28.02.2024 16:30  – 18:00 

Location: Rachel Carson Center, fourth floor, Conference Room, Leopoldstr. 11a, 80802 Munich, Germany

Maya Hey will be giving a talk on “Tracing the Fermentation Revival: How Microbial Logics Shape Alternatives Health-Food-Sustainability Crises.” This talk will examine the current fermentation revival (circa 2003) as a starting point for a series of shifts in how microbes are used, described, and imagined in society. It will follow the logics—and the contradictions—of mobilizing microbes as solutions to multiple crises in health, food, and agricultural systems. In particular, the talk will examine the rhetorical maneuvers used to rationalize emerging biotechnologies like precision fermentation, which promises more sustainable protein alternatives; however, these discussions tend to overlook the microbial consequences of such innovations. Following this trajectory across temporal, global, and cross-sectoral scales will provide clarification of changing attitudes towards human-microbe futures, as well as insights for political interventions while these crises unfold.

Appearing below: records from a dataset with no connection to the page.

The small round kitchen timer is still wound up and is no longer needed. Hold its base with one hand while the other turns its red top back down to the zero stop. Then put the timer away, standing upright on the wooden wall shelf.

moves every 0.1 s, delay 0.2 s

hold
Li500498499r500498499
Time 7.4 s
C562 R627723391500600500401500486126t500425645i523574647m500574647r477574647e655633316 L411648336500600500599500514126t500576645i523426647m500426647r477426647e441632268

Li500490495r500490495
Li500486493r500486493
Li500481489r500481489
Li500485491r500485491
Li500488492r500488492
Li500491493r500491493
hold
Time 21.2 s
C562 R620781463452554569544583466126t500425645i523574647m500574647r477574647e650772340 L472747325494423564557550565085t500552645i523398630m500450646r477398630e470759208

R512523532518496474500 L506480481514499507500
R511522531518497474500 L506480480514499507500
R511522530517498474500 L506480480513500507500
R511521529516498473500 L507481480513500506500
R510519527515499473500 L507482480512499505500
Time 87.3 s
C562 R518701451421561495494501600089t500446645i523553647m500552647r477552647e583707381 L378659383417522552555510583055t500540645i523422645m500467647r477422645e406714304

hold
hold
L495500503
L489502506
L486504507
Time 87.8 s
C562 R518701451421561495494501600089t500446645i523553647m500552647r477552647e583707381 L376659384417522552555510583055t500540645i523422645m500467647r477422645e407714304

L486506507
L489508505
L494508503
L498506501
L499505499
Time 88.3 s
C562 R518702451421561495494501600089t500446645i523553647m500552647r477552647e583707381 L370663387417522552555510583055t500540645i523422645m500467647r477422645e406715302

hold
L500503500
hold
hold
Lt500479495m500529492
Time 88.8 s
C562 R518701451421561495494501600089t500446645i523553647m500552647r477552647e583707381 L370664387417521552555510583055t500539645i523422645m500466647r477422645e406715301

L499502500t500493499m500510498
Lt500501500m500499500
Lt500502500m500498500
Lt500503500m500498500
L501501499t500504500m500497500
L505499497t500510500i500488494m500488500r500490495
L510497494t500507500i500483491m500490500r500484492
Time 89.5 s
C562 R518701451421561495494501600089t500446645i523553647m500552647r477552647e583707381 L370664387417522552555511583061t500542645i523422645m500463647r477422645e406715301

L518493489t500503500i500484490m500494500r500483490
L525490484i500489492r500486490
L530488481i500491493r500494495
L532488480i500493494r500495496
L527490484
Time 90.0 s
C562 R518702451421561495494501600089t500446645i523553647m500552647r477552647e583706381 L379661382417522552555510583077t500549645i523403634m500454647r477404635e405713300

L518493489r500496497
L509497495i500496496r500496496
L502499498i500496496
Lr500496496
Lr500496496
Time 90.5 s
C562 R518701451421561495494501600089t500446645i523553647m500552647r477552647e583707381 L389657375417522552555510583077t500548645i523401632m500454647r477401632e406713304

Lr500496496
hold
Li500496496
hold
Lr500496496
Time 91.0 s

Drinks and snacks will be served following the talk.

To attend, please send an email to thinkfermentation@gmail.com.

Maya Hey is an expert on human-microbe relations in food settings. She holds degrees in dietetics, food studies, and communications and is currently a postdoctoral researcher at the Centre for the Social Study of Microbes at the University of Helsinki. Her research focuses on fermentation as a hands-on practice to better understand microbes and work with them. Her current research consists of developing embodied and sensory methods to detect microbes; studying the intersection of ferments and health/sustainability rhetorics; and theorizing the gut as a mediator for human-microbe relationships. Her work has brought her to preschools, chemistry labs, commercial kitchens, organic farms, food banks, and retail markets, where she has gathered over 15 years of experience in facilitating discussions about contemporary food and health issues. She leads the organization fff|food feminism fermentation and is passionate about pedagogy.

The international research group “Off the Menu: Appetites, Culture, and Environment,” which is led by RCC alumna and former editorial director Dr. des. L. Sasha Gora, will host a workshop, titled “Sensoriography,” with guest researcher Maya Hey. This workshop, centered on multispecies ethnography, will accompany the lecture and take place in Augsburg the following day, 29 February 2024.